Some people don't do numbers

A few days ago, Diane Abbott was being interviewed, in her capacity as shadow Home Secretary, about police numbers. She said they plan to add 10,000 cops. She was asked the obvious question, what will this cost? She said £300,000. This works out at £30 each. The interviewer challenged her on this, and she ummed and erred a bit, and came up with £80 million. That's works out at £8000 each, which still sounds a bit low to me. And the interviewer pointed that out.

So Abbott said that in year one, they'll recruit 250,000 policemen. Huh? Where did that come from? Challenged on that, she came up with "2,000 and perhaps 250". And she's clearly lifted off into total improvisation now.

At that point, I think someone must have given her a piece of paper, because she reeled off a series of very precise and more realistic numbers. "In year five, the cost will be £298 million."

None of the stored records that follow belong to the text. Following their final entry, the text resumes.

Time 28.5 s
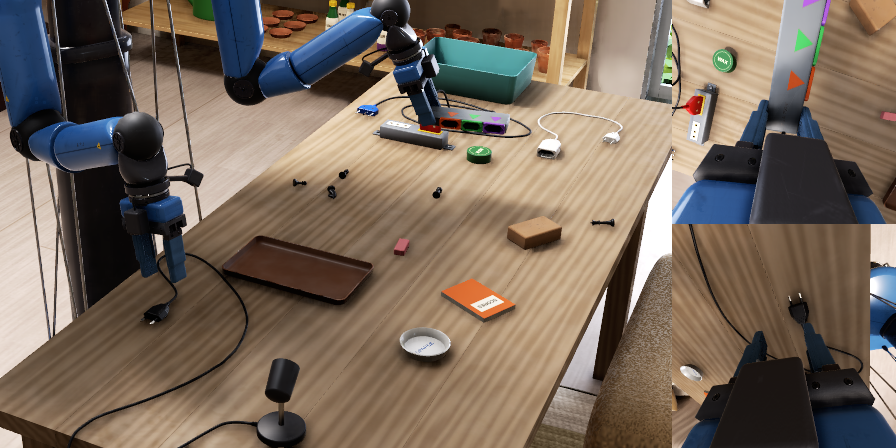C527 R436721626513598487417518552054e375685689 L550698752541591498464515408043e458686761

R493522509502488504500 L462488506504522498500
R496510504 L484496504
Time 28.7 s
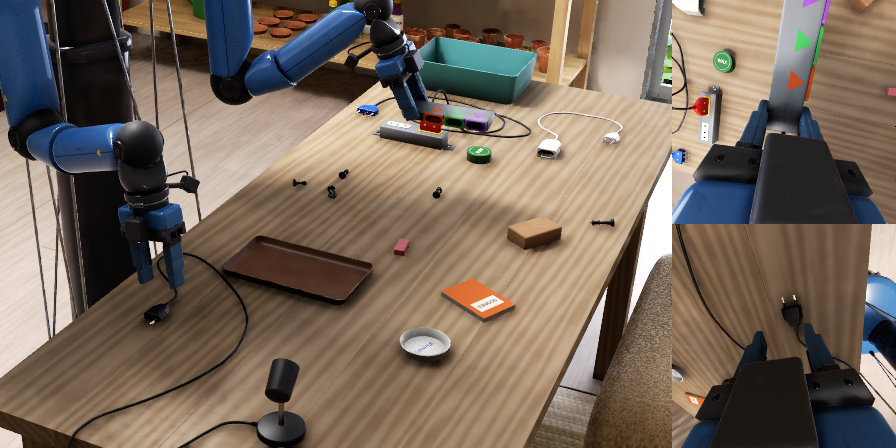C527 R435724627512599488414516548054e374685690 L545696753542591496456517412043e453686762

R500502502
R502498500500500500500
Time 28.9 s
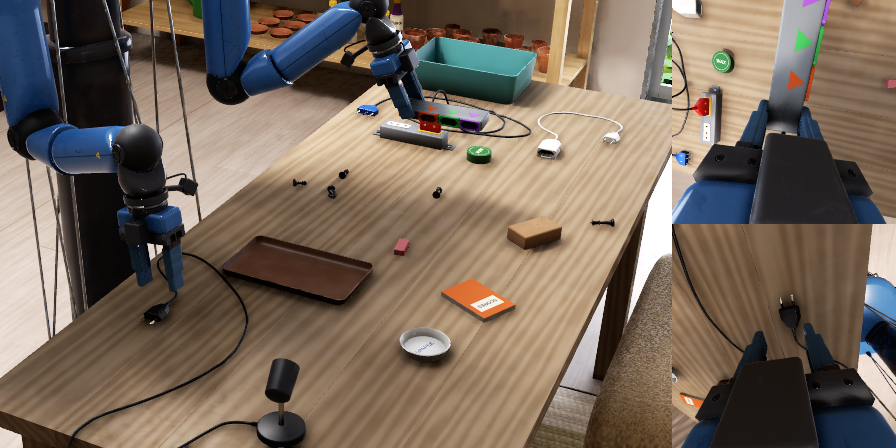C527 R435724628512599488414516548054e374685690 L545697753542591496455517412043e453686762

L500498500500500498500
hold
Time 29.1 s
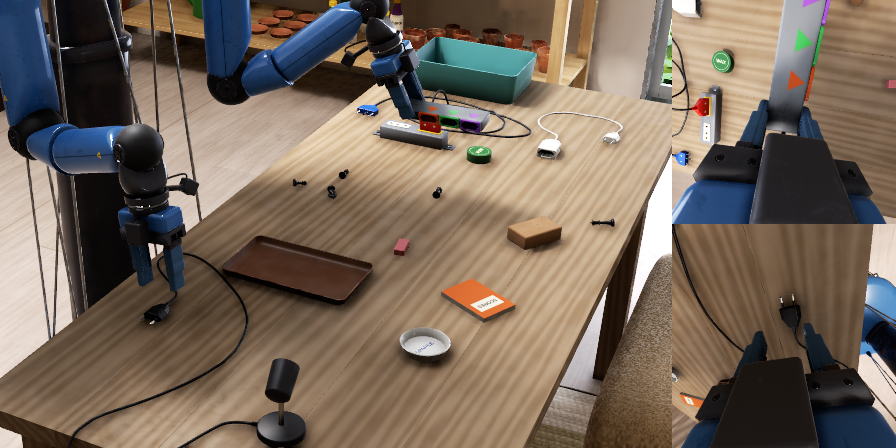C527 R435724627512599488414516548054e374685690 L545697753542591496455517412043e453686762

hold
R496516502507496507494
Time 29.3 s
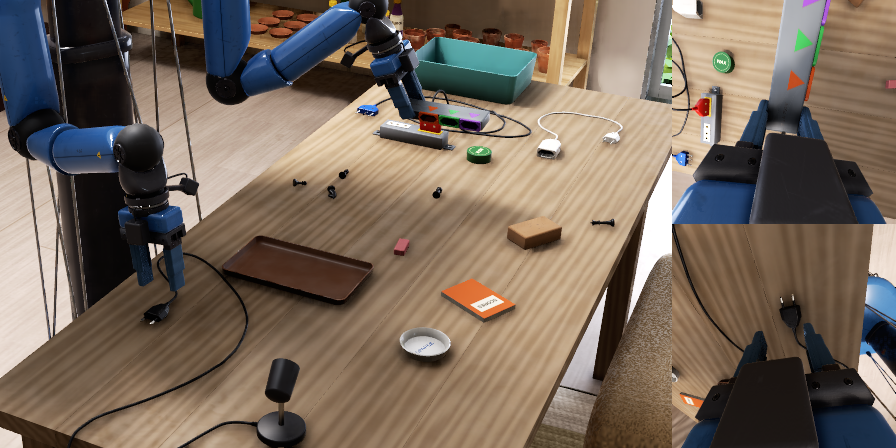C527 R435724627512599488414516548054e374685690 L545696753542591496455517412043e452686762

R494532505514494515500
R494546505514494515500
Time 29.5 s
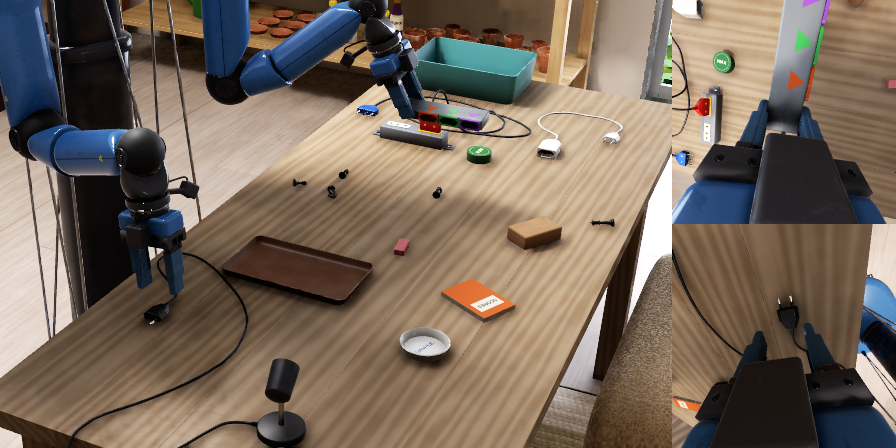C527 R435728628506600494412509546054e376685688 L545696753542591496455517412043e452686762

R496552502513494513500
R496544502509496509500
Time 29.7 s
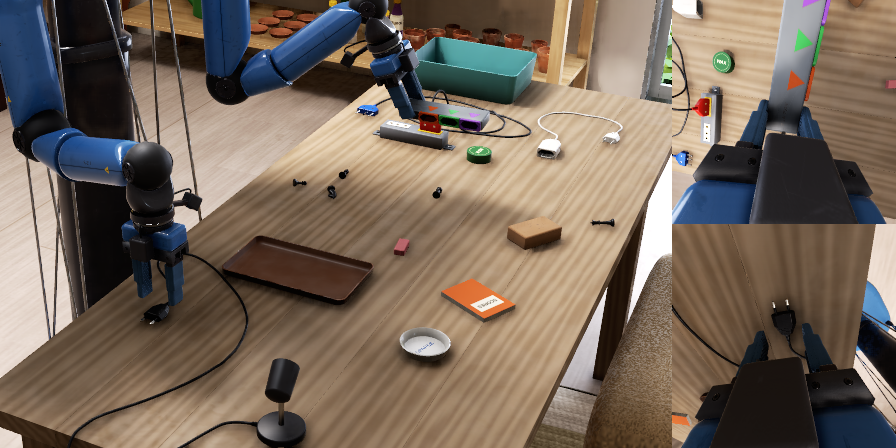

Which sounds like her original 300 thousand, except she should have said 300 million. Now that's an easy stumble to make, and she might have said "Oops, did I say 300 thousand, I meant 300 million" But she didn't. What she did, was invent a whole slew of imaginary numbers.

So today, she was interviewed again, about the depth of the anti-labour landslide in the local elections. “At the time of us doing this interview, I think net losses are about 50,” she said. The interviewer said that it was actually 125. And Abbott replied “Well the last time I looked we had net losses of 100 but obviously this is a moving picture.”

Hey, Diane! If the last time you looked it was 100, why did you say 50? This isn't a "maths fail", it's a complete disregard for that fact that some numbers are a lot bigger than others.

Two things follow. First, Diane Abbott is *hopeless* with anything to do with numbers. She seems to think that all numbers have an equal status. Second, anyone interviewing her over the next few weeks, is going to get her onto numbers as quickly as they can.

And I shudder to picture someone who is this cavalier about numbers, in any position of authority higher than school crossing patrol officer.